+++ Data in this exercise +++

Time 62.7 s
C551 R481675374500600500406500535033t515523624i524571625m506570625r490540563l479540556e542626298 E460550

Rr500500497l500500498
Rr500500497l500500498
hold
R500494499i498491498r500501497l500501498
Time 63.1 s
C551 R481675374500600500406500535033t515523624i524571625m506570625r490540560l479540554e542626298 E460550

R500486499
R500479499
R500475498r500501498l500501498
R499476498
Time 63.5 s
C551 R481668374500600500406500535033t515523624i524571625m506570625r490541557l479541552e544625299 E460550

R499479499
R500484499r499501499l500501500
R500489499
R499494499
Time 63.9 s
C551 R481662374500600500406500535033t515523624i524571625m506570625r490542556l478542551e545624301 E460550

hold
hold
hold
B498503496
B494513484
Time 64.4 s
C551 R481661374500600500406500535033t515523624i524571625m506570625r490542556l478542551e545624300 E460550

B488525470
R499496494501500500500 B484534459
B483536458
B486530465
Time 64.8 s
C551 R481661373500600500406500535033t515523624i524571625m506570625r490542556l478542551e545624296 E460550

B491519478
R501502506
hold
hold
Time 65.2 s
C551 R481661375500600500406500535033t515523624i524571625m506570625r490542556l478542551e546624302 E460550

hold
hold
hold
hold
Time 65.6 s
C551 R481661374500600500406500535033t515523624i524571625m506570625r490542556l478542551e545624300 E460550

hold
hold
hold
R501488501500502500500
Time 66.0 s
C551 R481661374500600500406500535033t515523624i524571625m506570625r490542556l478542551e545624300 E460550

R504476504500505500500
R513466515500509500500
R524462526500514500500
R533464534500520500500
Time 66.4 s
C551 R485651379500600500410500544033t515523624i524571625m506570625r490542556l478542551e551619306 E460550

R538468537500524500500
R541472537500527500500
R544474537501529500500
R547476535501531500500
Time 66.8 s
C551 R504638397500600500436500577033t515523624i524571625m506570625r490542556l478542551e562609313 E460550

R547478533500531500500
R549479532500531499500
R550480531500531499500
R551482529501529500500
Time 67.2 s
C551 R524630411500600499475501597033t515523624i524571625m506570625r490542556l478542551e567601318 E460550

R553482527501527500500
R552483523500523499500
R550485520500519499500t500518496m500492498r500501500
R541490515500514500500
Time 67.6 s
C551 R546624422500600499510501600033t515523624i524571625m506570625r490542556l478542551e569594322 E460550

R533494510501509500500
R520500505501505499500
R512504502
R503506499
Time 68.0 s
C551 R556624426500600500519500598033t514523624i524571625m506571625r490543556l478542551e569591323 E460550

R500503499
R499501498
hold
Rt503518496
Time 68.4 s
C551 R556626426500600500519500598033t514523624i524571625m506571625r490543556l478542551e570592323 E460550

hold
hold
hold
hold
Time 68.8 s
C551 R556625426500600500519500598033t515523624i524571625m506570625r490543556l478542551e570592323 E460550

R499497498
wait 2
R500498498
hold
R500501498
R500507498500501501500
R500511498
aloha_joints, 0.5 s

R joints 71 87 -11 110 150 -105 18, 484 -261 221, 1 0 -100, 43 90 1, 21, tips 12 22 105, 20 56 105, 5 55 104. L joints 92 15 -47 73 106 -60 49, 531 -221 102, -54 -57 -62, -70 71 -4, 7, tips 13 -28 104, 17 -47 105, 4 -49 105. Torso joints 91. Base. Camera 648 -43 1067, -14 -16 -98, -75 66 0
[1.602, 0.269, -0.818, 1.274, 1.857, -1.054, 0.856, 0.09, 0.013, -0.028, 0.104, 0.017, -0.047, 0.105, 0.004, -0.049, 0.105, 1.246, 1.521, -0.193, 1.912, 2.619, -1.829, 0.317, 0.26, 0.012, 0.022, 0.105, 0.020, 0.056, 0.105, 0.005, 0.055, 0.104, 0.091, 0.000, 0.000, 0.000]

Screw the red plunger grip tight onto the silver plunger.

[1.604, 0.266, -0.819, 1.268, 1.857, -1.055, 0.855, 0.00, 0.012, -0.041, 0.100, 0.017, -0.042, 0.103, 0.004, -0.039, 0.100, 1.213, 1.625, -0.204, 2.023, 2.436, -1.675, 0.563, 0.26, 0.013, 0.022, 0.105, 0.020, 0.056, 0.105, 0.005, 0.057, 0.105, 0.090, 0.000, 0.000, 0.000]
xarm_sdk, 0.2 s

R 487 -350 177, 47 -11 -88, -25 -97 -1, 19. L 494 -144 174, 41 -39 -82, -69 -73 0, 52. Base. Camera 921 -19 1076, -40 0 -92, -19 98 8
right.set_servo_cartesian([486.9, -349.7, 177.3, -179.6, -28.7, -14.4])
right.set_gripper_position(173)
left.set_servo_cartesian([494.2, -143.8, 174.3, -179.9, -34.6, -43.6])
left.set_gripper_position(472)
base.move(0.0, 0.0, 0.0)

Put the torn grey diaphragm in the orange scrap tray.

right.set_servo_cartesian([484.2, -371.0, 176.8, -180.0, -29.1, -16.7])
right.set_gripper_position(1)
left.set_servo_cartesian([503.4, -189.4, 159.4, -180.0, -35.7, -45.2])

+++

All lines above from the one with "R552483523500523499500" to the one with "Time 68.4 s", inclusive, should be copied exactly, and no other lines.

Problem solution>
R552483523500523499500
R550485520500519499500t500518496m500492498r500501500
R541490515500514500500
Time 67.6 s
C551 R546624422500600499510501600033t515523624i524571625m506570625r490542556l478542551e569594322 E460550

R533494510501509500500
R520500505501505499500
R512504502
R503506499
Time 68.0 s
C551 R556624426500600500519500598033t514523624i524571625m506571625r490543556l478542551e569591323 E460550

R500503499
R499501498
hold
Rt503518496
Time 68.4 s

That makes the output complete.